Why are you wasting so much energy on this topic? Simple answer I’m not. I have other discussions going on in different sites. I want to see how many people care about one another, why people cheat on one another. How many people have Self-Control. Who can you trust? Also possible leaders . All everyone seems to do is follow others doesn’t matter if Right or Wrong.
Hardy: Man what is wrong with you calm down, you must be feeling guilty because at the end of your statement me telling you where you will go. That never happened. All I have been saying is people need to have more self-control. Don’t kill someone because they wanted you dead first. Don’t have sex just because you feel “uneasy”. Man so if food ran out all over the world will people die with honor or will they resort to Cannibalism. With what others say they will most likely “out of temptation eat others just to stay alive and end up dead later anyway”.
“You tell us to keep off your back with our beliefs.” You miss understood me “no Atheist please” was simply put there because you don’t follow the creators laws but your own and the “government”. anyway what will you say to me that can counter my point about relationships breaking up over “Bullcrap”. You gonna tell me you don’t believe in God yet you believe in a commitment to another person “based on sex”. Look if you killed someone what do you think happens? I assume nothing right, they just die… If you aren’t not of belief than why do you feel incest is wrong, because everyone else thinks so. What is marriage to you really God invented this concept. Look if no one still understands why I “type” I’ll summarize it( iAmbiguous thanks for the tip)
I’m worried about your future. I want the children of this planet to live better lives. I don’t want people to get STD’s. I need others to worry/think about fellow cousins (A.K.A you call them strangers). We must stop being selfish our needs don’t have to come first. It would be nice to see the love between people last “til death “not “half decade”. Lust, Greed, Hate, Fear, must be replaced with Love, sharing, concern, and acceptance. Read my post again if you like and find those messages.
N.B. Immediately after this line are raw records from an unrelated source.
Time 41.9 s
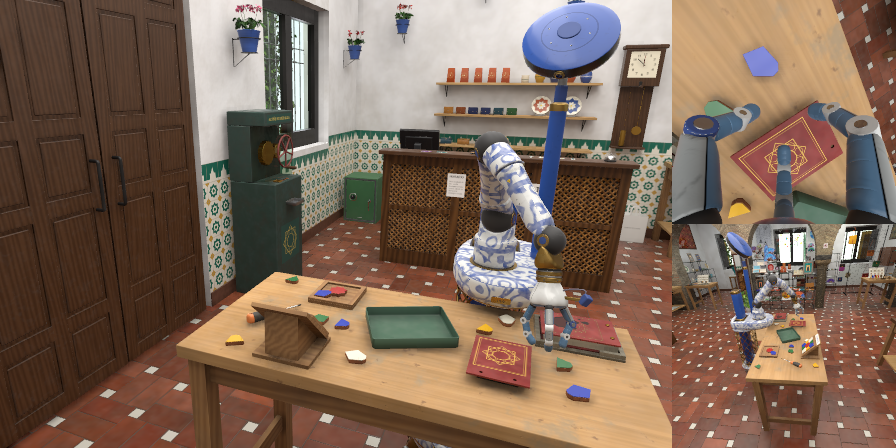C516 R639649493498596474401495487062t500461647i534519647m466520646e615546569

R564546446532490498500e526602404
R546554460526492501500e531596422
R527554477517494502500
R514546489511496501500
Not just “I’m going Where???” O.o
February 11th, 2010 at 20:30
man, your blowing this way out if preportion. comparing sex to rape and murder? everything you believe is because of a way your mind has been trained to think in this manner. you have been conditioned since a wee little boy to think and act the way you do. you speak of the free will of man? well you dont have free will, your conditioned to a zombie like state, except way more literate, and way more crazy… lol jk.. or not? the TRUE free will of man is what seperates us all as human beings, so many of us freely beliveing in our own inner connciousness to guide us in our daily lives and make our own concious choices. some of these choices have risks, absolutely. the difference between people like me and people like you, is that my free will is intact, you were probably stripped of it at birth, seeing as tho your day to day actions are bound by a book and a invisible man. you want to compare sex to rape and murder because of our uncontrolled free will, having no godly direction? well how bout i just put you in the same boat as the thousands of priests fondeling little boys? so its settled, murdering rapestists on one side, pedophiles on the other. damn… your side does sound a little better, looking for any new recruists?
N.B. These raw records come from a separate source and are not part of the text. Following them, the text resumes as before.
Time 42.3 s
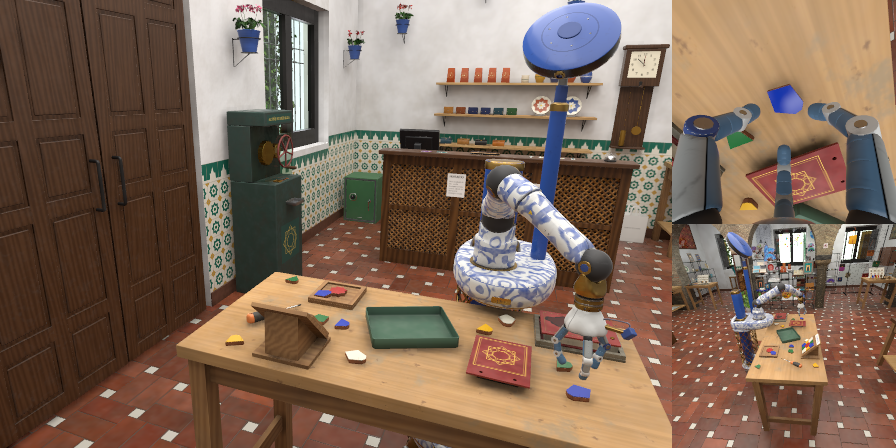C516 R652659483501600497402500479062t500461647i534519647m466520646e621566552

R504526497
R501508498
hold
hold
February 11th, 2010 at 20:41
sorry i didnt address your situation on std, ive had well over 20 sexual partners. im 23 years old. i have not had a single issue. stds come from unprotected sex. like i sad, sometimes to enjoy life there are risks. stds are one of those risks of enjoying sex, but like any kind of risk in life, if you take the right precatiounary measures then 99% of the time your home free. yes theres that 1%…. but what kind of life is developed around 1%? you would be a sad little man by 30. your emptyness would be so consumed with religon, eternally controlled by a beleif system that you only believe because your parents or whoever said so. and someone told them so, and told them so repeat til 2000 or so years ago. and guess what your going to do to your kids? ya thats right, strip them at birth of there free will. condition thier minds to think like you. lets just pray to allah that they have an overwelming urge to express thier freedom as a human in thier own right, not in yours.
i am a religious man, i do have beliefs. the difference is with my beliefs, i control them, yours control you.
February 11th, 2010 at 21:14
People!!!!! Why are you trying to convince him to have sex! From my point of view one of him is MORE than enough!
He clearly watched “http://www.youtube.com/user/Jesusophile#p/u/23/iaZBSZ0xbfk”
and took it literally.
February 12th, 2010 at 11:06
not tryin to convince him to have sex, just not be closed minded. the whole freedom thing. its nice to experience it. religon kinded takes a way alot of freedom…… but gives you freedom from HELL!!! waaahhahahahahaha!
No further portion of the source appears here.